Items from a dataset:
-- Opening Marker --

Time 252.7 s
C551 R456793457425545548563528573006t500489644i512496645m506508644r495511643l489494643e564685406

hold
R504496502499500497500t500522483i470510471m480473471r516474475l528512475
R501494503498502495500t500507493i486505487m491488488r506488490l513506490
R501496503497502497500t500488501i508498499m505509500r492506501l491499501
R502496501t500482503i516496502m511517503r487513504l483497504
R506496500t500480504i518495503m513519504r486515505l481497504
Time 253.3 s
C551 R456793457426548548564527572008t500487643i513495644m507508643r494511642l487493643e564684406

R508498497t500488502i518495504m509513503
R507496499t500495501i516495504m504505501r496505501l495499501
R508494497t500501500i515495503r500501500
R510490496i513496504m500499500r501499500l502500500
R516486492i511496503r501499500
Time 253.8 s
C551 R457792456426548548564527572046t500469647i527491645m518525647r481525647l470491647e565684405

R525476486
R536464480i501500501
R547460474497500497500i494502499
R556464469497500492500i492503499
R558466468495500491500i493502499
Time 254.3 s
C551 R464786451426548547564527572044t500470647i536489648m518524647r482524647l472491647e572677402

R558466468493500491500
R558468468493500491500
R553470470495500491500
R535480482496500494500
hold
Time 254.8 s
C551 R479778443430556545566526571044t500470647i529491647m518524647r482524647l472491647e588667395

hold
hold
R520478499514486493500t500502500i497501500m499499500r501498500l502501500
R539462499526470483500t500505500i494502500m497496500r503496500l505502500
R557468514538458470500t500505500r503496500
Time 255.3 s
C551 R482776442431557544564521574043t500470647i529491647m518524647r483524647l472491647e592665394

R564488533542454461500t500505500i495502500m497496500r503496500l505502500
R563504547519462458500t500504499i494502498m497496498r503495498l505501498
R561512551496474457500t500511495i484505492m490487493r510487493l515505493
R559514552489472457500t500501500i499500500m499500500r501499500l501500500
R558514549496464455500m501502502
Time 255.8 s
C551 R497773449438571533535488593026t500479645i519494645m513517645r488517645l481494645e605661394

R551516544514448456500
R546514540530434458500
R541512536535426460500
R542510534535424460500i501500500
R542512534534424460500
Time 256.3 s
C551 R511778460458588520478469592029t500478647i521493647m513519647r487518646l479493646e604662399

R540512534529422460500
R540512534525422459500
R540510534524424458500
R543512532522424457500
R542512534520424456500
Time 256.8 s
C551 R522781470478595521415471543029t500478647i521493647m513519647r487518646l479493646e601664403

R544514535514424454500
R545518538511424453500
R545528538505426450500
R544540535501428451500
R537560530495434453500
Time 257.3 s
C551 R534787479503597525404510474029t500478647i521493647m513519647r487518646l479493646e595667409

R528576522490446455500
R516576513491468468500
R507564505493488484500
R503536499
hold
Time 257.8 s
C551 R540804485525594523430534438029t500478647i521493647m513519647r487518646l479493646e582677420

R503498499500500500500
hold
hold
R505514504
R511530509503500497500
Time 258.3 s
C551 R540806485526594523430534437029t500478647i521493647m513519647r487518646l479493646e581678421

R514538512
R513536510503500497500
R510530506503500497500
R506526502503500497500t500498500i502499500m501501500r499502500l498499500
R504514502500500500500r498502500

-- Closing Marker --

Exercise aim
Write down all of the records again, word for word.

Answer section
Time 252.7 s
C551 R456793457425545548563528573006t500489644i512496645m506508644r495511643l489494643e564685406

hold
R504496502499500497500t500522483i470510471m480473471r516474475l528512475
R501494503498502495500t500507493i486505487m491488488r506488490l513506490
R501496503497502497500t500488501i508498499m505509500r492506501l491499501
R502496501t500482503i516496502m511517503r487513504l483497504
R506496500t500480504i518495503m513519504r486515505l481497504
Time 253.3 s
C551 R456793457426548548564527572008t500487643i513495644m507508643r494511642l487493643e564684406

R508498497t500488502i518495504m509513503
R507496499t500495501i516495504m504505501r496505501l495499501
R508494497t500501500i515495503r500501500
R510490496i513496504m500499500r501499500l502500500
R516486492i511496503r501499500
Time 253.8 s
C551 R457792456426548548564527572046t500469647i527491645m518525647r481525647l470491647e565684405

R525476486
R536464480i501500501
R547460474497500497500i494502499
R556464469497500492500i492503499
R558466468495500491500i493502499
Time 254.3 s
C551 R464786451426548547564527572044t500470647i536489648m518524647r482524647l472491647e572677402

R558466468493500491500
R558468468493500491500
R553470470495500491500
R535480482496500494500
hold
Time 254.8 s
C551 R479778443430556545566526571044t500470647i529491647m518524647r482524647l472491647e588667395

hold
hold
R520478499514486493500t500502500i497501500m499499500r501498500l502501500
R539462499526470483500t500505500i494502500m497496500r503496500l505502500
R557468514538458470500t500505500r503496500
Time 255.3 s
C551 R482776442431557544564521574043t500470647i529491647m518524647r483524647l472491647e592665394

R564488533542454461500t500505500i495502500m497496500r503496500l505502500
R563504547519462458500t500504499i494502498m497496498r503495498l505501498
R561512551496474457500t500511495i484505492m490487493r510487493l515505493
R559514552489472457500t500501500i499500500m499500500r501499500l501500500
R558514549496464455500m501502502
Time 255.8 s
C551 R497773449438571533535488593026t500479645i519494645m513517645r488517645l481494645e605661394

R551516544514448456500
R546514540530434458500
R541512536535426460500
R542510534535424460500i501500500
R542512534534424460500
Time 256.3 s
C551 R511778460458588520478469592029t500478647i521493647m513519647r487518646l479493646e604662399

R540512534529422460500
R540512534525422459500
R540510534524424458500
R543512532522424457500
R542512534520424456500
Time 256.8 s
C551 R522781470478595521415471543029t500478647i521493647m513519647r487518646l479493646e601664403

R544514535514424454500
R545518538511424453500
R545528538505426450500
R544540535501428451500
R537560530495434453500
Time 257.3 s
C551 R534787479503597525404510474029t500478647i521493647m513519647r487518646l479493646e595667409

R528576522490446455500
R516576513491468468500
R507564505493488484500
R503536499
hold
Time 257.8 s
C551 R540804485525594523430534438029t500478647i521493647m513519647r487518646l479493646e582677420

R503498499500500500500
hold
hold
R505514504
R511530509503500497500
Time 258.3 s
C551 R540806485526594523430534437029t500478647i521493647m513519647r487518646l479493646e581678421

R514538512
R513536510503500497500
R510530506503500497500
R506526502503500497500t500498500i502499500m501501500r499502500l498499500
R504514502500500500500r498502500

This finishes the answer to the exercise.